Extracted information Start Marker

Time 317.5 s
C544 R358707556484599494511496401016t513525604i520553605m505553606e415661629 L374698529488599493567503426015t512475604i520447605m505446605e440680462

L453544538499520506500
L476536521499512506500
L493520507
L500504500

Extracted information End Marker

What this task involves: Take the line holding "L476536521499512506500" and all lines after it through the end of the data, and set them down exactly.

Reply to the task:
L476536521499512506500
L493520507
L500504500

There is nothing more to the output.